The sfoglina’s craft
The deed of 1974 governs the filling, but the soul of a tortellino is the dough, and that belongs to the sfoglina — traditionally a woman, who rolls sfoglia, the sheet of egg pasta, entirely by hand with a long thin rolling pin called a mattarello. The Emilian standard is exacting: the sheet must be rolled until it is almost translucent, thin enough to read a newspaper through, and yet strong enough to be cut into small squares, filled and twisted without tearing. Machine-rolled pasta, however convenient, is slightly slicker and less porous, and purists insist it holds sauce and broth less well than the faintly rough surface left by a wooden pin.
The folding itself is a feat of speed in skilled hands. A practised maker can shape thousands in a day, dabbing filling onto each square, folding it into a triangle, then wrapping it around a fingertip and pinching the two corners together to form the ring. The finished tortellino is tiny — the regional ideal is small enough that a generous spoonful holds many at once — and the uniformity of a good batch, every ring the same size and tightness, is precisely what marks out an expert. It is unglamorous, repetitive, deeply skilled work, and it survives today largely because of festivals, restaurants and days like this one that keep paying for it.
Fun facts
- The official recipe was registered before a notary on 7 December 1974, complete with the mayor’s signature — making the tortellino one of very few foods with a formal legal document defining it.
- The founding legend holds that the shape imitates the navel of the goddess Venus, glimpsed by a smitten innkeeper through a keyhole, which is why tortellini are sometimes nicknamed “Venus’s navel”.
- The registered broth must, by the terms of the deed, be made from a farmyard capon — a castrated rooster — and nothing else.
- The Dotta Confraternita del Tortellino, the brotherhood that guards the recipe, was founded in 1965 and still inducts members in formal ceremonies.

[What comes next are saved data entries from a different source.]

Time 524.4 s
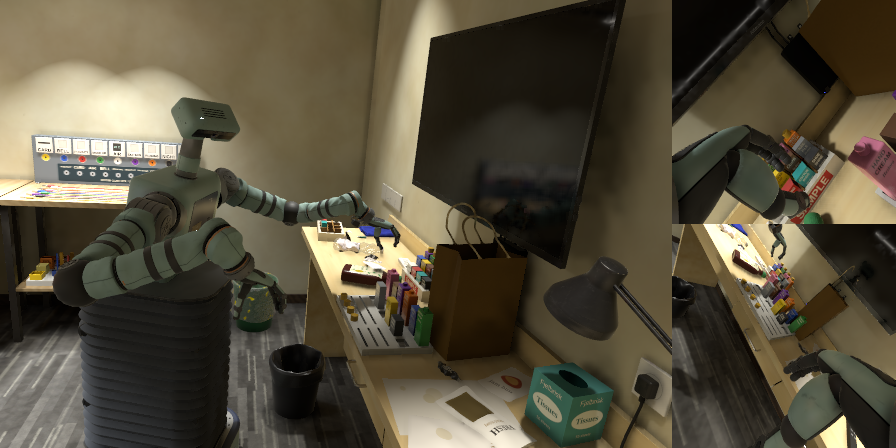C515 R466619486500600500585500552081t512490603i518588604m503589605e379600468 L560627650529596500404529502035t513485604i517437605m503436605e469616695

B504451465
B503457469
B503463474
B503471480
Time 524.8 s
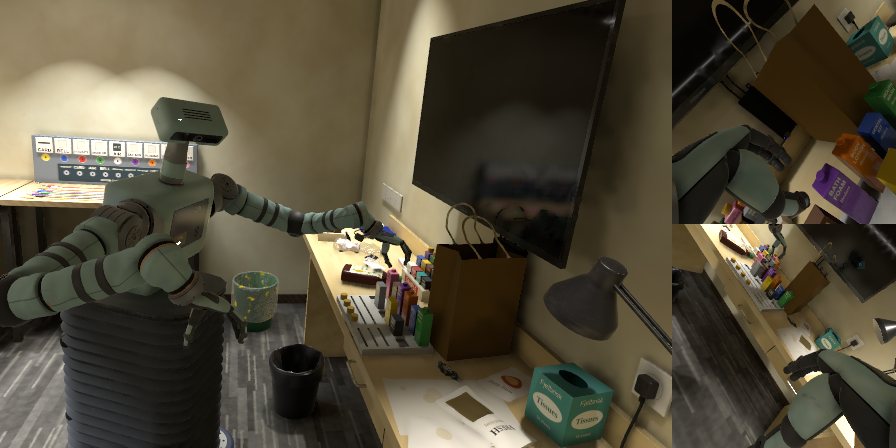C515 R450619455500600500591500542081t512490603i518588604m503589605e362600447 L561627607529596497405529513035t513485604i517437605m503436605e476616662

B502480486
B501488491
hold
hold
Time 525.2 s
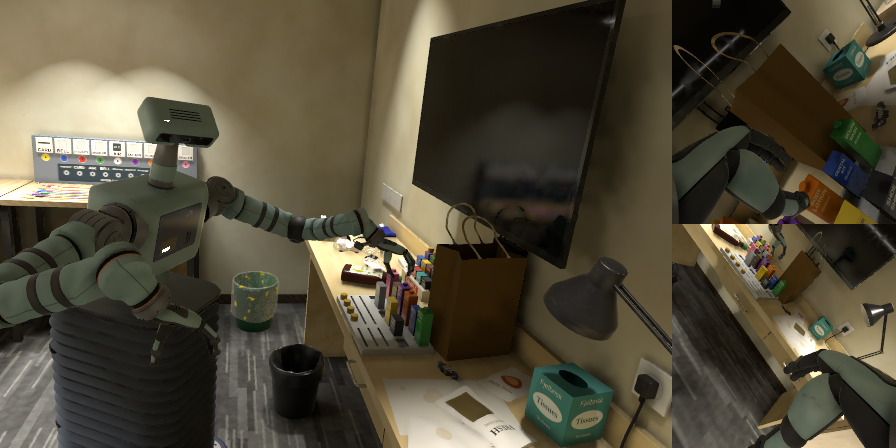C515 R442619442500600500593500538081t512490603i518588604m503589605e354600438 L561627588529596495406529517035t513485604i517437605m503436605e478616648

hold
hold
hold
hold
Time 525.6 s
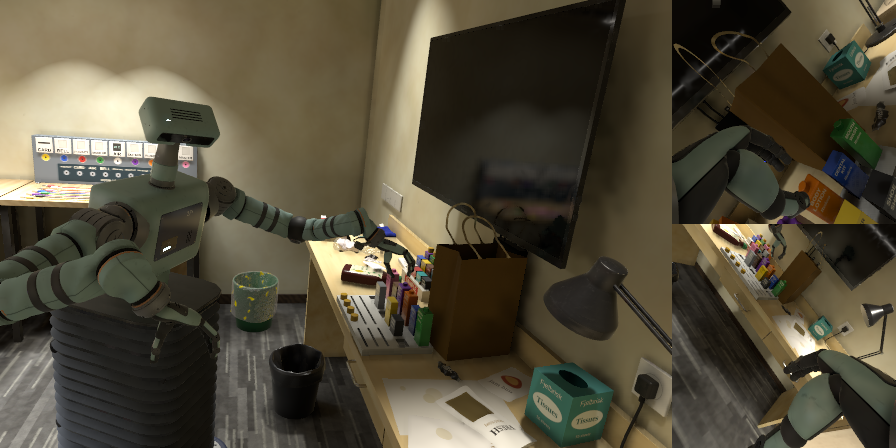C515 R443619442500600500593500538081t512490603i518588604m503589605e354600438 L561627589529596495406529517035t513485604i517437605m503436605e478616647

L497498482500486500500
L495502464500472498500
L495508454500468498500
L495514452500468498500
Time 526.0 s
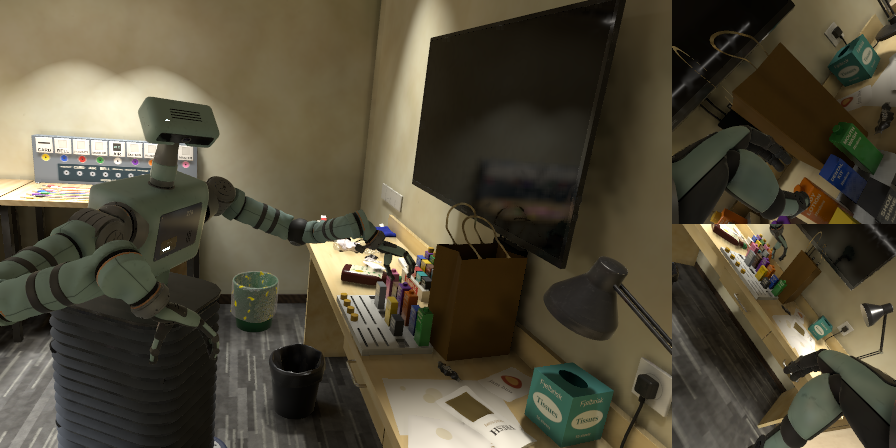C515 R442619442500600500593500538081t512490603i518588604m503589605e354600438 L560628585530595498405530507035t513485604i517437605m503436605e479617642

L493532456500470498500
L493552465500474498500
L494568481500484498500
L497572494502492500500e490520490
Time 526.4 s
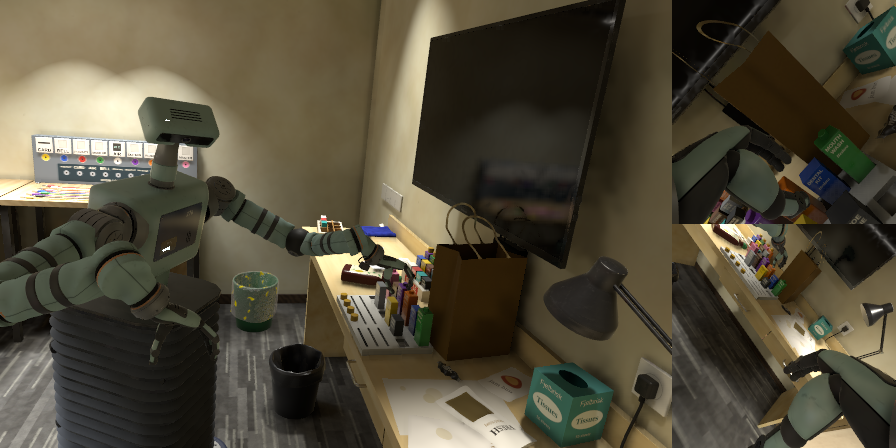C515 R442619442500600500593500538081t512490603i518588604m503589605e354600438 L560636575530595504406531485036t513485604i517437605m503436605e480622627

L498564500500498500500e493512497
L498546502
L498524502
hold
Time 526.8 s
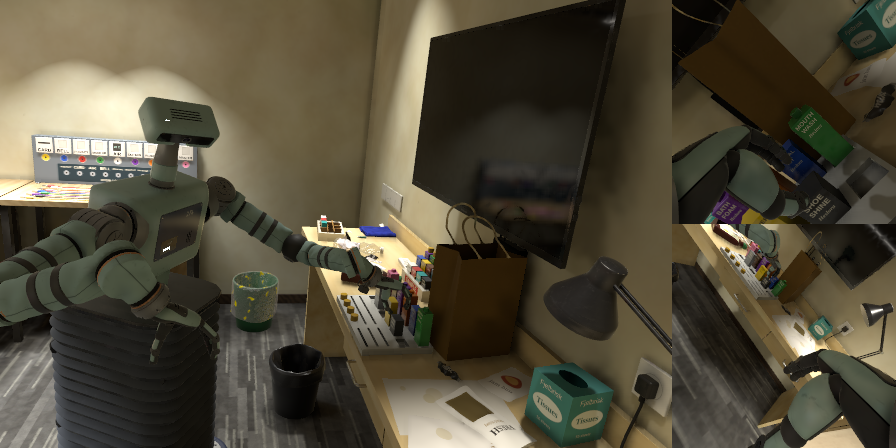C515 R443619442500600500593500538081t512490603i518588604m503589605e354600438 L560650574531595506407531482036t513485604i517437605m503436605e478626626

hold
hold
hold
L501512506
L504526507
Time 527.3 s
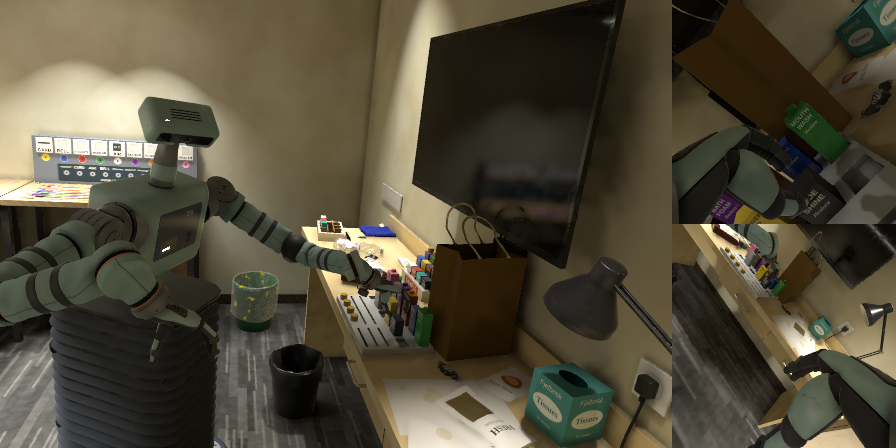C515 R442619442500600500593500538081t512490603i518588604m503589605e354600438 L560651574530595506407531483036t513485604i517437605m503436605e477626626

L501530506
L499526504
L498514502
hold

- Castelfranco Emilia, the town often credited as the birthplace, switched from Bologna’s province to Modena’s in 1929, neatly handing both cities a way to claim the dish.
A closing reflection
There is something almost touching in the idea of a city summoning a notary to defend a thumbnail of pasta. It would be easy to read the deed of 1974 as bureaucratic absurdity, but it is really an act of love dressed in legal clothing — an attempt to make sure that a piece of inherited skill is not quietly lost to convenience. The tortellino cannot be hurried; each one is folded singly, by hand, and that resistance to speed is exactly what its guardians wanted to preserve. To eat a bowl of them in broth is to taste the argument the document was making: that some things are worth slowing down for, and worth writing down before they slip away.